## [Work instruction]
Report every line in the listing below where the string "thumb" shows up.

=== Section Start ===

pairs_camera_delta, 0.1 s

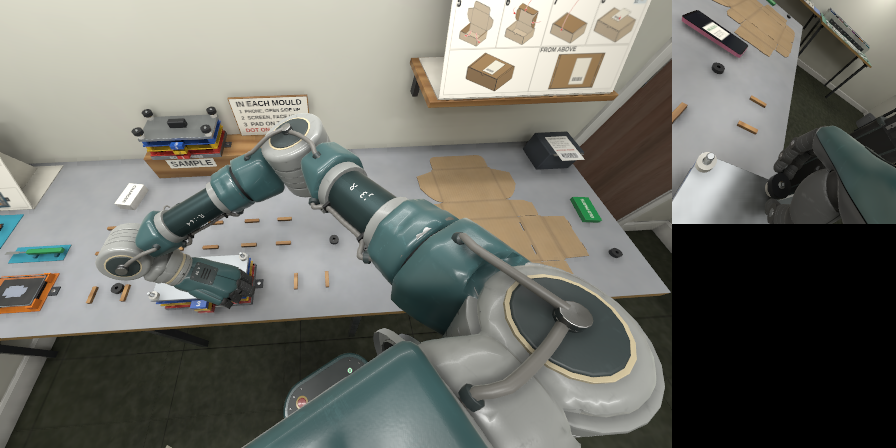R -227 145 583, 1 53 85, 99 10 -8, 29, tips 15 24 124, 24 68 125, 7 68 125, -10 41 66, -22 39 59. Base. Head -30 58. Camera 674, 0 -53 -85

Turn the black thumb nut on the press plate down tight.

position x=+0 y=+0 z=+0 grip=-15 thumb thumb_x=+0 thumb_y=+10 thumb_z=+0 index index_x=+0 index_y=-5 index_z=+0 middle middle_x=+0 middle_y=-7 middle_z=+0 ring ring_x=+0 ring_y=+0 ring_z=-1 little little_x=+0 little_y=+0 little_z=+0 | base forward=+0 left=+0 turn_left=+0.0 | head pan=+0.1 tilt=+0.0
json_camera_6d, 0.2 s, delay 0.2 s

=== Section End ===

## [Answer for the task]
Turn the black thumb nut on the press plate down tight.
position x=+0 y=+0 z=+0 grip=-15 thumb thumb_x=+0 thumb_y=+10 thumb_z=+0 index index_x=+0 index_y=-5 index_z=+0 middle middle_x=+0 middle_y=-7 middle_z=+0 ring ring_x=+0 ring_y=+0 ring_z=-1 little little_x=+0 little_y=+0 little_z=+0 | base forward=+0 left=+0 turn_left=+0.0 | head pan=+0.1 tilt=+0.0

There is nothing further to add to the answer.